The movable walls are treated with natural textures so that we have control over when we want to bring these natural elements into the space… closing the walls to either hide or reveal them when the occasion requires them.
Again creating a flexible system that allows the space to be reactive to a wide range of requirements. Using these feature walls when and where required without the cost of time or additional space, providing the client with a flexibility that fosters creativity.
Foilage finish
Stone Finish
Wood Finish
Rock Finish
Material choices are driven by weight, durability and how quickly each component can be fabricated and installed. Most elements follow a modular approach so pieces can be built off-site, transported easily and assembled with minimal on-site tooling. The main friction points come from the heavier structures—anything that requires reinforcement, counterweights or lifting equipment tends to slow down the schedule and limit how much we can reconfigure once we’re in the space.
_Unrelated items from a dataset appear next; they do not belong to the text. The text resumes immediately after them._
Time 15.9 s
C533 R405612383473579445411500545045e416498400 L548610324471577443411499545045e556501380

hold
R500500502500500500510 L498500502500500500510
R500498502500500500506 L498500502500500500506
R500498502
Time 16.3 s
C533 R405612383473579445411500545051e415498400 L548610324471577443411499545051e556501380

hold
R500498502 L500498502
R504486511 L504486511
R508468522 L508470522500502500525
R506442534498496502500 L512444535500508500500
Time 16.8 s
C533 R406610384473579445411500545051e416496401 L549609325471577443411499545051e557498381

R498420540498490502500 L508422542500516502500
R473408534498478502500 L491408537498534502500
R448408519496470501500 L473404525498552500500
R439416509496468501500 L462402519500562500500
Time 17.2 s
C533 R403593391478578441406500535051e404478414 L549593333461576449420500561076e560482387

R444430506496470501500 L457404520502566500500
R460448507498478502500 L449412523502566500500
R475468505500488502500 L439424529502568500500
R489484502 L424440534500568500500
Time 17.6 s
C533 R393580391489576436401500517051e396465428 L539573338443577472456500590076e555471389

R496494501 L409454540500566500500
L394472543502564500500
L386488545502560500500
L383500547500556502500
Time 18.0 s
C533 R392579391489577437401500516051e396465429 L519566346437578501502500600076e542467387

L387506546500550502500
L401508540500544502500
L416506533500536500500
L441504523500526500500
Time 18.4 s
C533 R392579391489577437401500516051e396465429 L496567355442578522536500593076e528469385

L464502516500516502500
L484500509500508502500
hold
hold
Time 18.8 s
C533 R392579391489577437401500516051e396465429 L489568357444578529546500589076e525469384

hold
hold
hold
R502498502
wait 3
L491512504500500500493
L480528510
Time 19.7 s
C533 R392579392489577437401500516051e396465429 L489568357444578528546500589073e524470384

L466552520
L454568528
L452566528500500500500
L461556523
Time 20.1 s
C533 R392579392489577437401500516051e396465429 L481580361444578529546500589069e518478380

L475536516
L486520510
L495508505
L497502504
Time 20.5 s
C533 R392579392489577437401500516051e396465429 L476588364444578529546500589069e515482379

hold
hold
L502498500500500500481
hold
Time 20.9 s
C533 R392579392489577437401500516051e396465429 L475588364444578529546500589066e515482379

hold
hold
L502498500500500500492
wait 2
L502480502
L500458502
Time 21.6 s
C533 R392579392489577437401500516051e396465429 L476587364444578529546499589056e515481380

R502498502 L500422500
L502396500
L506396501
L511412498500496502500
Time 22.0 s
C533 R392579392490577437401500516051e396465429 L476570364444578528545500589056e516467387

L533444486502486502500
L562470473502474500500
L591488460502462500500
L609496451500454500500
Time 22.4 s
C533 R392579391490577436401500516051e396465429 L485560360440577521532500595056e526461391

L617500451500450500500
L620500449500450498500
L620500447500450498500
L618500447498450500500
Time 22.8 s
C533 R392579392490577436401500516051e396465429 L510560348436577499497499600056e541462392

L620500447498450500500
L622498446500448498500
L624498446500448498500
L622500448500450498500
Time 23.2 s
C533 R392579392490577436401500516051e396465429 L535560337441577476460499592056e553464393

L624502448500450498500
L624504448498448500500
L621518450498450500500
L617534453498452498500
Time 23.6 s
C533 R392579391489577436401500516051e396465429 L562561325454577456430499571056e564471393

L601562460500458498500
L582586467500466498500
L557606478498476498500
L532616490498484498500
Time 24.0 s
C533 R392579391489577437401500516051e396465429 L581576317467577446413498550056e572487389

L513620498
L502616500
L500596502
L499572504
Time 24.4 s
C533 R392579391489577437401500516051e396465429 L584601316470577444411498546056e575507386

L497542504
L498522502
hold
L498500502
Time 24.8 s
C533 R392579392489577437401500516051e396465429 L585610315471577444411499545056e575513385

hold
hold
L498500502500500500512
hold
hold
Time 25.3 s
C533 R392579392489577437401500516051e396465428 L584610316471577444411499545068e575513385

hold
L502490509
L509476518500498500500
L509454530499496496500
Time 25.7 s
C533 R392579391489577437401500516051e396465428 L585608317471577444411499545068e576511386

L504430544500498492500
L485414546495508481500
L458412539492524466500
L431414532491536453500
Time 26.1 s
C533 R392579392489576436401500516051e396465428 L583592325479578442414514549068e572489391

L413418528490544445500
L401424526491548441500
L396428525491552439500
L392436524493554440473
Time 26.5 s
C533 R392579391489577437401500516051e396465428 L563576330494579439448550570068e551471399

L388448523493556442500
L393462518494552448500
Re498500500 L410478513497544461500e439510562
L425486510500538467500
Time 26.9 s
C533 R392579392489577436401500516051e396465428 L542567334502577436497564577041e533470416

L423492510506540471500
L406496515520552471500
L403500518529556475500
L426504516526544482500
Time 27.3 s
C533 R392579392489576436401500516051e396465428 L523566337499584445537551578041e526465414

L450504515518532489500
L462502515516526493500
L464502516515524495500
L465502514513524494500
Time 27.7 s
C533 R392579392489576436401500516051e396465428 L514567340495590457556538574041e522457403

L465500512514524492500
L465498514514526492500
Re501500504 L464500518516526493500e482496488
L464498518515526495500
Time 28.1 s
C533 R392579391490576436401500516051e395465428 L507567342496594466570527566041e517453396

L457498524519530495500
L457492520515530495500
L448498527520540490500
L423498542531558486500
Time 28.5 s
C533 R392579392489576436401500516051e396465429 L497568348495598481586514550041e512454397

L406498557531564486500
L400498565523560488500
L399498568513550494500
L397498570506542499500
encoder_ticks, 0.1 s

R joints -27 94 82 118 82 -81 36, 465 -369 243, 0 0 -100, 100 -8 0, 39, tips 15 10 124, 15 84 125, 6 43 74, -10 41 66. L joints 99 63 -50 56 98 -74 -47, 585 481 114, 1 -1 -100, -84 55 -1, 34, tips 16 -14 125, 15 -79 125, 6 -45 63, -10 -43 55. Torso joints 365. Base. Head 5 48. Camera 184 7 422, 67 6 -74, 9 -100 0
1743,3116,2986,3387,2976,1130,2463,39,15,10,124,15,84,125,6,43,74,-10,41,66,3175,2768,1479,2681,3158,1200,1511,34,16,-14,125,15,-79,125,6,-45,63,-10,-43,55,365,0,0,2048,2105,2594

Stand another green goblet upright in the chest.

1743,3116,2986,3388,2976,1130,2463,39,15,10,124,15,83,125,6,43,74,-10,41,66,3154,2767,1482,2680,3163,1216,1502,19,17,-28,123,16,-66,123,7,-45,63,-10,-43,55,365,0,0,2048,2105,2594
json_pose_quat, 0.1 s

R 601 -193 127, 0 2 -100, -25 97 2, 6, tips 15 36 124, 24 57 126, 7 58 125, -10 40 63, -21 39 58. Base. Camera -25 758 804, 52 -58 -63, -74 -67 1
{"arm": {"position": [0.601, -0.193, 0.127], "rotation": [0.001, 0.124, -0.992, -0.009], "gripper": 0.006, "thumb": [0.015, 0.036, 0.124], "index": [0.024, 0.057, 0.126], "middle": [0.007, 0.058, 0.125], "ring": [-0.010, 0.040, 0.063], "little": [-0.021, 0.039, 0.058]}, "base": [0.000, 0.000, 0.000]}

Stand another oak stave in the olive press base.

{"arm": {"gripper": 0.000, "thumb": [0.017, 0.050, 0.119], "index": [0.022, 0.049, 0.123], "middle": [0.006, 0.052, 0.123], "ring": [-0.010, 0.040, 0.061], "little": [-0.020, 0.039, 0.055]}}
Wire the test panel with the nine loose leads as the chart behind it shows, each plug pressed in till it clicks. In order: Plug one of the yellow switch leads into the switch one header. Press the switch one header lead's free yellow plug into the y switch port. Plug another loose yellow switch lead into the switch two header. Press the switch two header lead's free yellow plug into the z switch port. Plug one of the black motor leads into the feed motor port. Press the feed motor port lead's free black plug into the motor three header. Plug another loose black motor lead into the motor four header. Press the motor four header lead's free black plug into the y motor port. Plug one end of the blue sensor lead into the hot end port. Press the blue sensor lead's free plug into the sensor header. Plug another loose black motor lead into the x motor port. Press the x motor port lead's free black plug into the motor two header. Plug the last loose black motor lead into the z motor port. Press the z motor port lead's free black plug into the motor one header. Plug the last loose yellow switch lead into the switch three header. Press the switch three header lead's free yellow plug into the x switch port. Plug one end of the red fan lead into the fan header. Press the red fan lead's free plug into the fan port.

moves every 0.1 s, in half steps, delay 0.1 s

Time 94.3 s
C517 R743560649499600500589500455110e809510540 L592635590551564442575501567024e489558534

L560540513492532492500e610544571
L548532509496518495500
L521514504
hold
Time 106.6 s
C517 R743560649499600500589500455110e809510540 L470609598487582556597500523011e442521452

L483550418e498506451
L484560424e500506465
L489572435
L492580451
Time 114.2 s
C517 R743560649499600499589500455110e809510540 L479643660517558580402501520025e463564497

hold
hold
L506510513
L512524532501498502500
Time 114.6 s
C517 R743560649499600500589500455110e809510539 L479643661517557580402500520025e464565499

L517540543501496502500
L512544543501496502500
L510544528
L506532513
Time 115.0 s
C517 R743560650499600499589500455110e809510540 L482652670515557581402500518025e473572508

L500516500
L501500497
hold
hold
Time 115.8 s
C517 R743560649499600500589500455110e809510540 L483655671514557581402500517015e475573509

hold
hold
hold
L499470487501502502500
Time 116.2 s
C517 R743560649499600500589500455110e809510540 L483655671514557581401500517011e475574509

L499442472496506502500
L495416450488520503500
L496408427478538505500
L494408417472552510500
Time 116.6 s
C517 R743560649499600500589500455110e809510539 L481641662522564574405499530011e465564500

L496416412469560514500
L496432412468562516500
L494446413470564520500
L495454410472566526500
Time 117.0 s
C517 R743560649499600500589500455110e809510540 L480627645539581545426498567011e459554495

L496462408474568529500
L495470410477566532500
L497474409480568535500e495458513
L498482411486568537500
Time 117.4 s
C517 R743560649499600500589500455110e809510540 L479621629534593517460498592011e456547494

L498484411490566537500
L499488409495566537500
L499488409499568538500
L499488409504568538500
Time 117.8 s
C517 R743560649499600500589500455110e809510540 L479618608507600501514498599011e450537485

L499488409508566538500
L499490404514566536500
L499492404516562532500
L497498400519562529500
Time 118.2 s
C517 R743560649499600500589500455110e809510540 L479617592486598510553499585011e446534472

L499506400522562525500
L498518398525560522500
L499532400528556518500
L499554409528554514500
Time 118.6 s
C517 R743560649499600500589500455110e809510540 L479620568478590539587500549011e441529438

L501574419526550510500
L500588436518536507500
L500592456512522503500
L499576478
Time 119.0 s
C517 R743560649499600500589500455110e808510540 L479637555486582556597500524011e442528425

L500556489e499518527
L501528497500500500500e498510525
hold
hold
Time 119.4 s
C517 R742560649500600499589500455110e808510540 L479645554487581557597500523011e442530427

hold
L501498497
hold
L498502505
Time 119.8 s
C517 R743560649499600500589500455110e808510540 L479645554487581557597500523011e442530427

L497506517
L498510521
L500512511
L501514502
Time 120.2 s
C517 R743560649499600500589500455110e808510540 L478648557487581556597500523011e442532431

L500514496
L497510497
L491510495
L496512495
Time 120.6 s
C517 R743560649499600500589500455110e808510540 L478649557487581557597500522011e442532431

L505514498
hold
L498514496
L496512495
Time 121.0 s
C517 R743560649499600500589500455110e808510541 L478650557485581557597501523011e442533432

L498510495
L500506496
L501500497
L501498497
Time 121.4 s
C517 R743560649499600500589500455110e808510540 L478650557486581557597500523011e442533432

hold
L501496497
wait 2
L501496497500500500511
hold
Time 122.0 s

There are also trade-offs between speed and finish: some materials install quickly but give us less flexibility for detailing or integration. All of this sits under timeline pressure, so defining what must be custom and what can be standardised is key to keeping the build predictable.
Piazza inCooperazione opened to the public in December 2025, but it’s designed for the next ten years.
The inaugural program included a civic roundtable, symbolic performances, and the premiere of Cooperation is Present, a new film that tells the Federation’s story through the voices of its members.
What started as a one off turned into a prototype: a civic engine, a cultural platform, a place for the future to gather.
This was a true cooperative effort, concept to completion, daydream to delivery.